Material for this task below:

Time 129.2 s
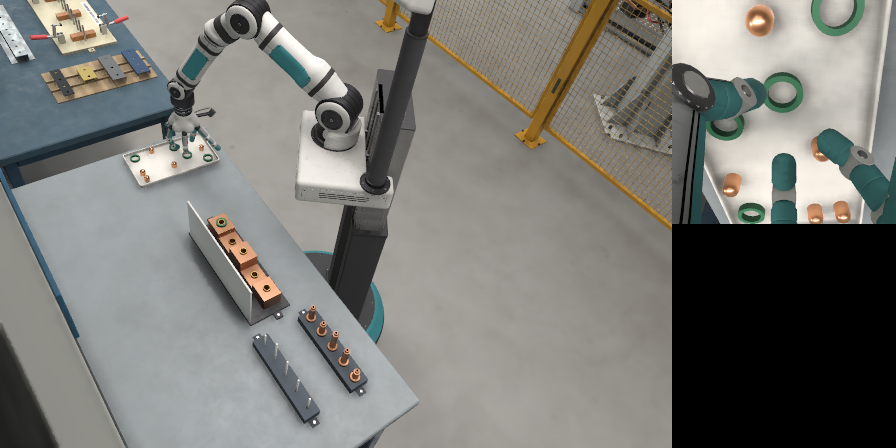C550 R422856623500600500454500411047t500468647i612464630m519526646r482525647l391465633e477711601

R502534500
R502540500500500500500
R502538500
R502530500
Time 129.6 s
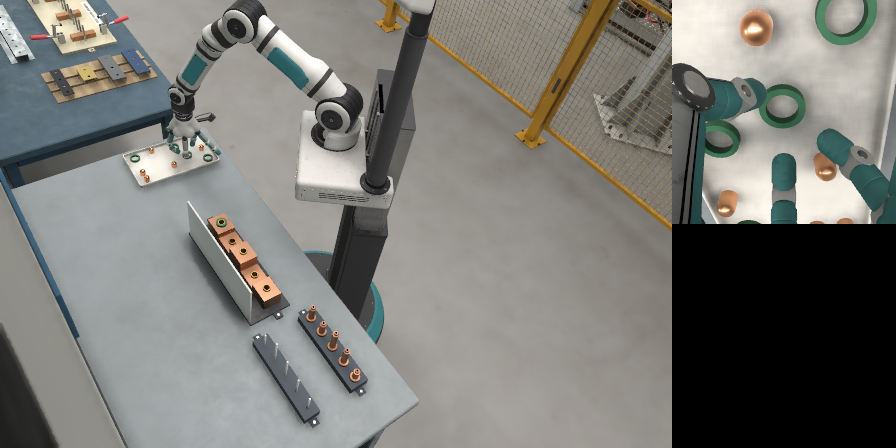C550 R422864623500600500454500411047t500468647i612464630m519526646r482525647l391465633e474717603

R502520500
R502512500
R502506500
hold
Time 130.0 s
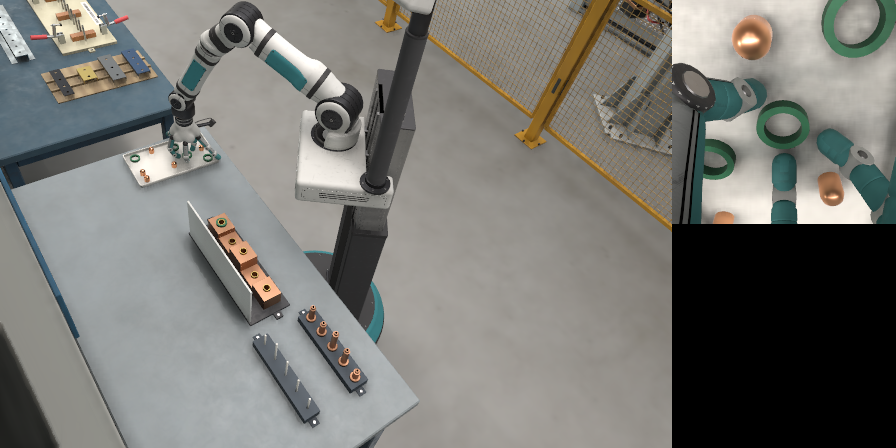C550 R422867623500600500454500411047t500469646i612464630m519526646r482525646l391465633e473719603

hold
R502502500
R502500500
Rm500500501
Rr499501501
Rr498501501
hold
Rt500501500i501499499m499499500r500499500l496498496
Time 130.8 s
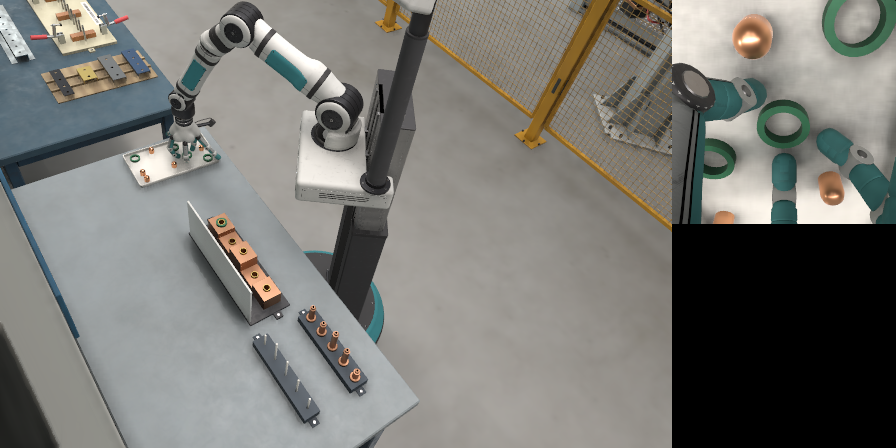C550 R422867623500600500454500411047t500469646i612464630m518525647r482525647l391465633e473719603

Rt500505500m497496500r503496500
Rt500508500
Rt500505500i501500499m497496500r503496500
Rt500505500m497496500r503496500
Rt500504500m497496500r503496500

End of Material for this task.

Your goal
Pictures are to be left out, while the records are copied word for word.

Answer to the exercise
Time 129.2 s
C550 R422856623500600500454500411047t500468647i612464630m519526646r482525647l391465633e477711601

R502534500
R502540500500500500500
R502538500
R502530500
Time 129.6 s
C550 R422864623500600500454500411047t500468647i612464630m519526646r482525647l391465633e474717603

R502520500
R502512500
R502506500
hold
Time 130.0 s
C550 R422867623500600500454500411047t500469646i612464630m519526646r482525646l391465633e473719603

hold
R502502500
R502500500
Rm500500501
Rr499501501
Rr498501501
hold
Rt500501500i501499499m499499500r500499500l496498496
Time 130.8 s
C550 R422867623500600500454500411047t500469646i612464630m518525647r482525647l391465633e473719603

Rt500505500m497496500r503496500
Rt500508500
Rt500505500i501500499m497496500r503496500
Rt500505500m497496500r503496500
Rt500504500m497496500r503496500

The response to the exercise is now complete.